1.適當的水分:缺水會讓身體疲倦甚至頭疼, 連帶影響情緒。 因此一定要注意補水。

2.吃優質點心:營養豐富、熱量不高的優質點心能迅速補充體力, 既不必擔心肥胖也能滿足口腹之欲。

3.選抗壓食物:一吃就有好心情的食物很多, 像馬鈴薯、深綠色蔬菜、糙米、葡萄乾、黑巧克力、橙汁等。

4.可鎮靜神經的食物:國外研究顯示, 碳水化合物進入體內後, 會在腦中轉換為血清素, 這種物質有助舒緩焦慮情緒。 糙米、全麥麵包都是不錯的選擇。

5.減少昏沉的食物:多吃含強抗氧化劑維生素C的青椒、菜花、獼猴桃、蘋果或柑橘類的水果,

可防止血液內的脂肪與壞膽固醇不斷堆積, 避免氧氣無法抵達大腦而影響思路。

6.健走:美國疾病預防和控制中心建議, 最好每天都能運動一小時, 能放鬆身心、緩和情緒。 其中, 健走是最適合的有氧運動之一。

7.游泳:游泳能讓人沉澱、調整心情, 即使光泡在水中或嘗試在水中走路, 也會通體舒暢。

8.爬山:登高望遠, 人會感覺寧靜、平和。 未必挑戰百嶽, 先從住家附近的小山坡爬起, 登上山頭往遠處眺望, 一整天都會有好心情。

9.跑步:跑步可以觸發腦內的化學物質, 如內啡肽、血清素並釋放出來, 有助於消除焦慮、憂鬱, 產生好心情。

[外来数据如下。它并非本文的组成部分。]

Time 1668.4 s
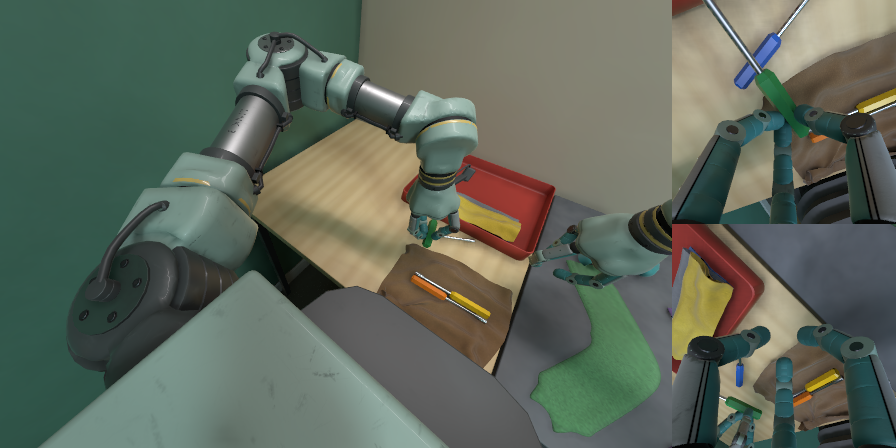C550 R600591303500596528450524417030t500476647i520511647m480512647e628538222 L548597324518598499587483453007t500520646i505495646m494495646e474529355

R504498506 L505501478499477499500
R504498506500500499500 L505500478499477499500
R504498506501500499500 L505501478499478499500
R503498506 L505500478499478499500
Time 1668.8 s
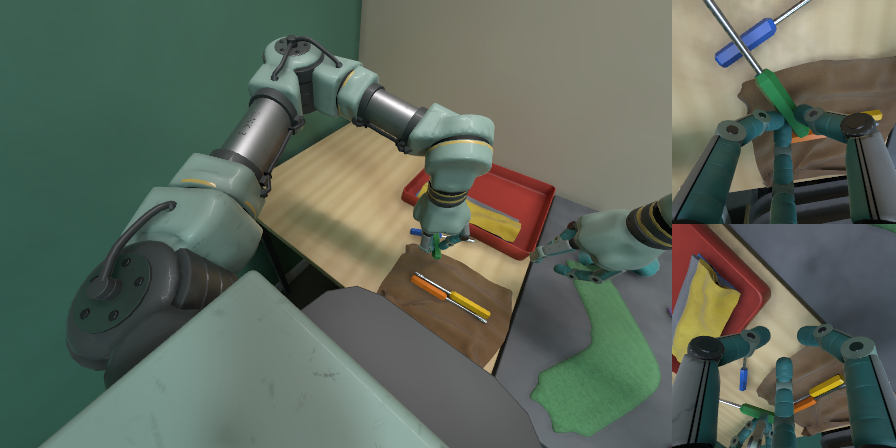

10.練氣功:練氣功除了可鍛煉肢體韌性、柔軟度, 還能啟發心性, 穩定情緒。 最簡單的招式就是練甩手功:雙腳平行與肩同寬,

手肘伸直、掌心朝下, 讓雙手如鐘擺般自然甩至身後, 平甩5次時, 雙腳連續微蹲兩下, 每次甩15分鐘左右。

11.睡覺前不要喝含咖啡因的飲料:睡前6小時就要對咖啡、茶、熱巧克力、可樂說“不”。

12.睡前不用手機或電腦:國外研究發現, 睡覺前使用手機, 電磁波進入深層睡眠階段的作用會延長, 讓我們處於深層睡眠的時間也跟著減少, 影響睡眠品質。

13.電器全關機:建議將手機、iPod、iPad、音響等電子產品請出臥室, 如果要留在房間內就請關閉電源, 避免大腦受電磁波干擾。

14.環境夠暗:晚上睡覺時儘量讓臥室保持黑暗, 給大腦“該睡覺了”的訊息, 如果怕黑, 可開一盞小夜燈, 建議選擇較柔和的橘色光。

15.作息時間要規律:如果睡覺時間忽早忽晚,

生物鐘會受到干擾, 變得不容易入眠。